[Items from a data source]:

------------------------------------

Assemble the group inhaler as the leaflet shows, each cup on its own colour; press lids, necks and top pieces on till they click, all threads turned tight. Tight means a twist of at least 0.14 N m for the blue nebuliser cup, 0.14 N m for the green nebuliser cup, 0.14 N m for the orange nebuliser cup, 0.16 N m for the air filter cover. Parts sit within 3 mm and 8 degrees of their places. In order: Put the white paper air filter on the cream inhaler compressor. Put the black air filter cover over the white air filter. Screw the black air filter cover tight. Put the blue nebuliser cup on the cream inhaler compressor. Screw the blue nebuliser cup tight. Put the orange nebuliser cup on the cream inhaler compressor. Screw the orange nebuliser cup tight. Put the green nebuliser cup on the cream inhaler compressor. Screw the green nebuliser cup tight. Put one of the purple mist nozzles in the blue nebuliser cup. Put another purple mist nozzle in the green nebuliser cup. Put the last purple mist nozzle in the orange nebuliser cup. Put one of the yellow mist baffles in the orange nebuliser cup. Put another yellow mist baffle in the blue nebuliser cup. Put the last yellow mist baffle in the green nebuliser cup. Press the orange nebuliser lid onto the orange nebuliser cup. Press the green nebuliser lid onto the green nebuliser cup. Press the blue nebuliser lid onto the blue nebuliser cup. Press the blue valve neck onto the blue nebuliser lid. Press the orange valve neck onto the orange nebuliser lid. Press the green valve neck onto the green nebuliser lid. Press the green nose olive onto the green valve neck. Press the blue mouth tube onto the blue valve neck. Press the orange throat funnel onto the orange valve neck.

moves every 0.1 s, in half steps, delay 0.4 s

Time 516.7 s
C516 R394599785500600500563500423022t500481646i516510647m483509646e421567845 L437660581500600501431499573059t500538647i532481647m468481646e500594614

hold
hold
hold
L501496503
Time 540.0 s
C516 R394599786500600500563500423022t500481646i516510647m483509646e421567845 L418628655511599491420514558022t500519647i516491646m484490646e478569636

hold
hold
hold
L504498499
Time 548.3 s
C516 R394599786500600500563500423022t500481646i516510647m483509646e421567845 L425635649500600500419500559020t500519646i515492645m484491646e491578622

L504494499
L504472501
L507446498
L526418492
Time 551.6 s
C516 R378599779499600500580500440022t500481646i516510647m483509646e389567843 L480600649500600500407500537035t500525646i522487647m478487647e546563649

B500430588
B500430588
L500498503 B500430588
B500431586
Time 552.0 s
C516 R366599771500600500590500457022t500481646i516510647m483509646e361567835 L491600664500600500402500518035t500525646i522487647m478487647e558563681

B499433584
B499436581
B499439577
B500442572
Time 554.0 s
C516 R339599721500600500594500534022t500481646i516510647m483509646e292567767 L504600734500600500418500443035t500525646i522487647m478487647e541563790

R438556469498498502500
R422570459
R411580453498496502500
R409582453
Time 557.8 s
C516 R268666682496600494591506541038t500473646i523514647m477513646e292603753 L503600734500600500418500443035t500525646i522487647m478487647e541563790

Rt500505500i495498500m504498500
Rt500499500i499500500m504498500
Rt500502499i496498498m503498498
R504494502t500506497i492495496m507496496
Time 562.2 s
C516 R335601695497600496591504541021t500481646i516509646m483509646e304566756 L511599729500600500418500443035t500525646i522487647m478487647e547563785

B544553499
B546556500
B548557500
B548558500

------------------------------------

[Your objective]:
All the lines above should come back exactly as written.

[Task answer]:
Assemble the group inhaler as the leaflet shows, each cup on its own colour; press lids, necks and top pieces on till they click, all threads turned tight. Tight means a twist of at least 0.14 N m for the blue nebuliser cup, 0.14 N m for the green nebuliser cup, 0.14 N m for the orange nebuliser cup, 0.16 N m for the air filter cover. Parts sit within 3 mm and 8 degrees of their places. In order: Put the white paper air filter on the cream inhaler compressor. Put the black air filter cover over the white air filter. Screw the black air filter cover tight. Put the blue nebuliser cup on the cream inhaler compressor. Screw the blue nebuliser cup tight. Put the orange nebuliser cup on the cream inhaler compressor. Screw the orange nebuliser cup tight. Put the green nebuliser cup on the cream inhaler compressor. Screw the green nebuliser cup tight. Put one of the purple mist nozzles in the blue nebuliser cup. Put another purple mist nozzle in the green nebuliser cup. Put the last purple mist nozzle in the orange nebuliser cup. Put one of the yellow mist baffles in the orange nebuliser cup. Put another yellow mist baffle in the blue nebuliser cup. Put the last yellow mist baffle in the green nebuliser cup. Press the orange nebuliser lid onto the orange nebuliser cup. Press the green nebuliser lid onto the green nebuliser cup. Press the blue nebuliser lid onto the blue nebuliser cup. Press the blue valve neck onto the blue nebuliser lid. Press the orange valve neck onto the orange nebuliser lid. Press the green valve neck onto the green nebuliser lid. Press the green nose olive onto the green valve neck. Press the blue mouth tube onto the blue valve neck. Press the orange throat funnel onto the orange valve neck.

moves every 0.1 s, in half steps, delay 0.4 s

Time 516.7 s
C516 R394599785500600500563500423022t500481646i516510647m483509646e421567845 L437660581500600501431499573059t500538647i532481647m468481646e500594614

hold
hold
hold
L501496503
Time 540.0 s
C516 R394599786500600500563500423022t500481646i516510647m483509646e421567845 L418628655511599491420514558022t500519647i516491646m484490646e478569636

hold
hold
hold
L504498499
Time 548.3 s
C516 R394599786500600500563500423022t500481646i516510647m483509646e421567845 L425635649500600500419500559020t500519646i515492645m484491646e491578622

L504494499
L504472501
L507446498
L526418492
Time 551.6 s
C516 R378599779499600500580500440022t500481646i516510647m483509646e389567843 L480600649500600500407500537035t500525646i522487647m478487647e546563649

B500430588
B500430588
L500498503 B500430588
B500431586
Time 552.0 s
C516 R366599771500600500590500457022t500481646i516510647m483509646e361567835 L491600664500600500402500518035t500525646i522487647m478487647e558563681

B499433584
B499436581
B499439577
B500442572
Time 554.0 s
C516 R339599721500600500594500534022t500481646i516510647m483509646e292567767 L504600734500600500418500443035t500525646i522487647m478487647e541563790

R438556469498498502500
R422570459
R411580453498496502500
R409582453
Time 557.8 s
C516 R268666682496600494591506541038t500473646i523514647m477513646e292603753 L503600734500600500418500443035t500525646i522487647m478487647e541563790

Rt500505500i495498500m504498500
Rt500499500i499500500m504498500
Rt500502499i496498498m503498498
R504494502t500506497i492495496m507496496
Time 562.2 s
C516 R335601695497600496591504541021t500481646i516509646m483509646e304566756 L511599729500600500418500443035t500525646i522487647m478487647e547563785

B544553499
B546556500
B548557500
B548558500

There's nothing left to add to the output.